LLMs are smart but dumb. They’re trained on natural language and general knowledge (depending on the model) but, on their own, they don’t have any way to take action.

That’s what MCPs are here for. They bridge the LLMs to tools by sitting in between and telling the LLM what the tool can do, and then the LLM can use whatever tool functionality is exposed by the MCP server. To over-simplify, an MCP server is like a kind of API gateway designed to self-promote capabilities and handle requests.
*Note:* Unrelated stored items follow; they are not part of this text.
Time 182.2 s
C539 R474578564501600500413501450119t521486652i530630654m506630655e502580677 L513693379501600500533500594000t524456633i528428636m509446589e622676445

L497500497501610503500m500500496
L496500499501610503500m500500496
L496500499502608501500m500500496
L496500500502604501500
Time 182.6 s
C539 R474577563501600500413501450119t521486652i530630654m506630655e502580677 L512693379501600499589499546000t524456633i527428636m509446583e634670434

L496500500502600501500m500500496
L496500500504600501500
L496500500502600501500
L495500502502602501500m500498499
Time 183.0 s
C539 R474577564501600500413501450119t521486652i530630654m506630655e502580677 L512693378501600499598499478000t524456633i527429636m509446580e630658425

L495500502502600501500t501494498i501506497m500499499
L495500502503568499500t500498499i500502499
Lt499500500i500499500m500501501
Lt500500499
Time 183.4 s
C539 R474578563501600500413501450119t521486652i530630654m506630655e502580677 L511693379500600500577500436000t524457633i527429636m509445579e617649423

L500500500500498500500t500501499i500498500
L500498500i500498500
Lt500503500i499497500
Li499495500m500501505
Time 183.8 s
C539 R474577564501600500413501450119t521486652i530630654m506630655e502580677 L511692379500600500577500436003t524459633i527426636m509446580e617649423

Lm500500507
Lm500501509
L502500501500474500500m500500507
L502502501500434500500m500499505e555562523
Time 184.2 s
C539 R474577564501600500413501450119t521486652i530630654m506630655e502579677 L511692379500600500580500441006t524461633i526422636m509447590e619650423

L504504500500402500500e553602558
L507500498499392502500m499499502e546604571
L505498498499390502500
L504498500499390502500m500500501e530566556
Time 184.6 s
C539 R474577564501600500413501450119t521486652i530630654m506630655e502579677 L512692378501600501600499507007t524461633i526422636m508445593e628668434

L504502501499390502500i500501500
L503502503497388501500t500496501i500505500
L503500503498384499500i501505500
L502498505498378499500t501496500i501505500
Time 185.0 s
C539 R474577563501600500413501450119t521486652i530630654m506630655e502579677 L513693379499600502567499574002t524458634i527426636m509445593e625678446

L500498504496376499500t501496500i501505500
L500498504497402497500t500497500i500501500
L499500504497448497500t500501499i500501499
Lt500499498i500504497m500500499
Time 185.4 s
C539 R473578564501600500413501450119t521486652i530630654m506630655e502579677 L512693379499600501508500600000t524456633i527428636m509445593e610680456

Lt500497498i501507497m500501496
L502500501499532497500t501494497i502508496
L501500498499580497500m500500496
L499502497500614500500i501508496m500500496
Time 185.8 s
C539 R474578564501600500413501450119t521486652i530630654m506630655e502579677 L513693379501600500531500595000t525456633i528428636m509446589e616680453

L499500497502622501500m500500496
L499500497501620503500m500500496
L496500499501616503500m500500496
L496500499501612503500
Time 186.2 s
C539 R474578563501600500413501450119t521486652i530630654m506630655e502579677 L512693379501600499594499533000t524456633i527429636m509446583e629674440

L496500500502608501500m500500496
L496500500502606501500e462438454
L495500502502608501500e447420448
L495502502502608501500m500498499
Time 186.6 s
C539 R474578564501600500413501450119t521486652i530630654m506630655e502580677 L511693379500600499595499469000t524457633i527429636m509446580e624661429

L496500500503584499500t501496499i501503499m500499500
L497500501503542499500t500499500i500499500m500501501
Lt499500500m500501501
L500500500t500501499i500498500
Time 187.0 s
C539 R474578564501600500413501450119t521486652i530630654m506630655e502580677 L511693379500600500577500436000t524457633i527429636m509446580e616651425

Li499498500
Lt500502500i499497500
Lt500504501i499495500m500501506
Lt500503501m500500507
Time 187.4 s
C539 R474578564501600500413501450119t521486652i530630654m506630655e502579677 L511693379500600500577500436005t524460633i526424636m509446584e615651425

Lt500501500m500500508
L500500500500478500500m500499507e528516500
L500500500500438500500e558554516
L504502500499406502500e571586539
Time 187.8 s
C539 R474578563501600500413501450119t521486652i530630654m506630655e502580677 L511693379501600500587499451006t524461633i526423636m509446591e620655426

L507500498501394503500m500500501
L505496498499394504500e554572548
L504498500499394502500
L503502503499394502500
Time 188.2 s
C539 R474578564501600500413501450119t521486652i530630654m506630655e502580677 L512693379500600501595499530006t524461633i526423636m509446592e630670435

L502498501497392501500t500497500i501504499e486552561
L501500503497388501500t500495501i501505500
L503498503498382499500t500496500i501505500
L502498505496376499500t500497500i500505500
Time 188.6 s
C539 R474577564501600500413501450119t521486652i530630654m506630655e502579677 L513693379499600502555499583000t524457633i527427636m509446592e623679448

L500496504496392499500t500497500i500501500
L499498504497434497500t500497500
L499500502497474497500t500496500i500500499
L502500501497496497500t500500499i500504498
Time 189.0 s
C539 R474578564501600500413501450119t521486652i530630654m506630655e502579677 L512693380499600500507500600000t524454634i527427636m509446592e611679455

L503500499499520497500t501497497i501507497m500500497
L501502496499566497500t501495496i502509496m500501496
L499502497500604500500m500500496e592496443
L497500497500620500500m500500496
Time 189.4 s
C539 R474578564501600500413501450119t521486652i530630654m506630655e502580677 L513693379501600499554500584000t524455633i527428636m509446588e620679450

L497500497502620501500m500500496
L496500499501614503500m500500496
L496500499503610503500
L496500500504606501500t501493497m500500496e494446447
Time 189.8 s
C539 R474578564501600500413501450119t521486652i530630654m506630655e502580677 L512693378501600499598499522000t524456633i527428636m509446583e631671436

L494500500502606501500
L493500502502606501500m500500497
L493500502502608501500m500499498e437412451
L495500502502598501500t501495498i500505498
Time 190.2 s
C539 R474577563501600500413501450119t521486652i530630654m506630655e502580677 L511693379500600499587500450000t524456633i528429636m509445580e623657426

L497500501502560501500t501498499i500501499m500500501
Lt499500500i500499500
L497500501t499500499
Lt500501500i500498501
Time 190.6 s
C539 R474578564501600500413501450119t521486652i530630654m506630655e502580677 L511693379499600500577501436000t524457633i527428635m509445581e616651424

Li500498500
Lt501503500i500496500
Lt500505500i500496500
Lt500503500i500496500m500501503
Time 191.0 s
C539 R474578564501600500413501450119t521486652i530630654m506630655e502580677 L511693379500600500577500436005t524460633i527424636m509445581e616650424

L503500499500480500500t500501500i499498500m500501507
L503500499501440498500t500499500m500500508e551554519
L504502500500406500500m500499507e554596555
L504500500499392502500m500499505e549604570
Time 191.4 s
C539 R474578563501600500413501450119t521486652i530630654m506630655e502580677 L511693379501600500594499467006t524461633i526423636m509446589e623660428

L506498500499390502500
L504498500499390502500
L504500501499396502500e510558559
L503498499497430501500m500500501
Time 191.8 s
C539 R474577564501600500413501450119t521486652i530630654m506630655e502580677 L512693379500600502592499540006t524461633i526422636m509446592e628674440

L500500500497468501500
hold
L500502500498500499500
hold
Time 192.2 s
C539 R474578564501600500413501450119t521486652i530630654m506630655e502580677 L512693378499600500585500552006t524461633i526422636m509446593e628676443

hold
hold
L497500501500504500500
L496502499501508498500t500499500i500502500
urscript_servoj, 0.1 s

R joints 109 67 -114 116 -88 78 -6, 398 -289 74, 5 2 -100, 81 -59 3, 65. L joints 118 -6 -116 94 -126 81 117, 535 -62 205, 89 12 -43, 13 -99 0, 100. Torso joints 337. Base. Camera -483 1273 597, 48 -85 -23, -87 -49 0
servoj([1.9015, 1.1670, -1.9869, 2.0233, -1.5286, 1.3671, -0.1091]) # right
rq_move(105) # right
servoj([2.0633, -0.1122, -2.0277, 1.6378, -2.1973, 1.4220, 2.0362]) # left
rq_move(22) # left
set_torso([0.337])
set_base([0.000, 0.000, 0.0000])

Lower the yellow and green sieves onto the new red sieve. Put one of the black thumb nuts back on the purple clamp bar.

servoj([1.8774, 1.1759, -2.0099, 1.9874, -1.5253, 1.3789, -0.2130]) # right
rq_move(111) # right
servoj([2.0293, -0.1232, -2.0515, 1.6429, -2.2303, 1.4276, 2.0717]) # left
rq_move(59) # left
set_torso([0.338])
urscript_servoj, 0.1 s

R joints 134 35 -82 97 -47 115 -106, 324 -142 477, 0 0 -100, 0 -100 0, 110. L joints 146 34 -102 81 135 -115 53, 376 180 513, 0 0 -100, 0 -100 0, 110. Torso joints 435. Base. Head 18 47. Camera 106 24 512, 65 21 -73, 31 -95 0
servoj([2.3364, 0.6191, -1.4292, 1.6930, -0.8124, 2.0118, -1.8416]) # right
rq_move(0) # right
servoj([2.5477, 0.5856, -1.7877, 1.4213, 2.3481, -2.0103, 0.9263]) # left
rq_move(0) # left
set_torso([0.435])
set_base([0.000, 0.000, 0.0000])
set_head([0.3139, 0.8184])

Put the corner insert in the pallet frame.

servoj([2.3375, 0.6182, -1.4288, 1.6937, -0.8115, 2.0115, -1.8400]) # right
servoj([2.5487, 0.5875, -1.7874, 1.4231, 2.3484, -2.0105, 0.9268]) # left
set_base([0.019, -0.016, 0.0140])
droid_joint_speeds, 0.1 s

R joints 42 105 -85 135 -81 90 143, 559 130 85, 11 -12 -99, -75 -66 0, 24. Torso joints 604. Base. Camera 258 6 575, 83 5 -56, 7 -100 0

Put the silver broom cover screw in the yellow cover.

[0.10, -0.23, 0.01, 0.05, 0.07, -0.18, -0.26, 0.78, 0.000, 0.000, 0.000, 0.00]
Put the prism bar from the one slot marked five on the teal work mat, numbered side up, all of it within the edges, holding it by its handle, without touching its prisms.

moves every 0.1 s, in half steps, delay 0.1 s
Here’s where things get a little thorny in terms of enterprise use:

  • MCP servers are incredibly easy to create. As in you just load up documentation and ask the LLM to create it for you. There are also a ton of pre-built MCP servers and services that are widely available, including ones built-into major platforms like Google and Microsoft Office.
  • Developers are creating a ton of MCP servers internally and run them on their local systems to interface with their own tools and services, including internal applications.
  • When you connect an LLM to an application via MCP, that LLM is now interacting directly with the application as if it was a user, within the context of the user that set up the MCP server.
  • In other words, your AI can now run arbitrary commands on internal applications via a developer’s system with the permissions of the user.

Now this isn’t full unconstrained remote code execution. The LLM/MCP is limited to whatever permissions the user has. It can do no more damage than the user. And if you have technical controls in place to only allow trusted AI usage, you still have some degree of control. Depending on the LLM, you can, for example, restrict MCP usage at your organizational account level.

There are also a range of security options when building officially supported MCP servers.

However, the problem communicated to me is that not all organizations have this good level of baseline control in place and developers are creating a high number of arbitrary MCPs for their applications and internal tools.

So what’s a CISO to do?

This is an area of active research, and the technologies are changing nearly daily, but all hope is not lost.

  • First, if you aren’t already familiar with MCP servers I strongly recommend you check out our CSA MCP Security Center maintained by Kurt Seifried. There’s a lot of great information in there including some tool examples.
  • Consolidate any coding onto enterprise-approved and managed LLMs. I mean, there’s only like 3 or so in wide use, and you can set policies to help gain visibility and reduce MCP misuse. The challenge will be this is a genuinely useful technology and you may hit difficulties in totally restricting usage. But you at least need to lay the foundation and start the conversation.
  • An LLM can only talk to an MCP server if it’s registered with the application either server-side or on the user’s system. For example, when I create a local MCP I have to add it to a json file in my home directory. These are at fixed/known locations and are thus auditable.
  • Third-party discovery and management tools are starting to appear on the market. It’s early days, but also worth watching. I highly expect these tools (which also tend to cover agents and other use cases) to become prolific. Especially once the big vendors start buying the startups and kicking in their marketing engines.

I personally despise the term “Shadow AI” as much as I’ve always hated “Shadow IT”. All we are talking about are tools our teams use to get their jobs done, and it’s only “shadow” because, for whatever reason, they picked something unofficial. And often that reason is because they didn't have an official tool or that official tool was sub-par.

But I do think MCP servers earn the “shadow” title. They can be a straight line from a web-hosted LLM into your internal apps. This opens up everything from unpredictable behavior to prompt injection attacks. We have some tools to manage the problem, I expect more to emerge, and now is the time to have the conversations and start assessing your posture.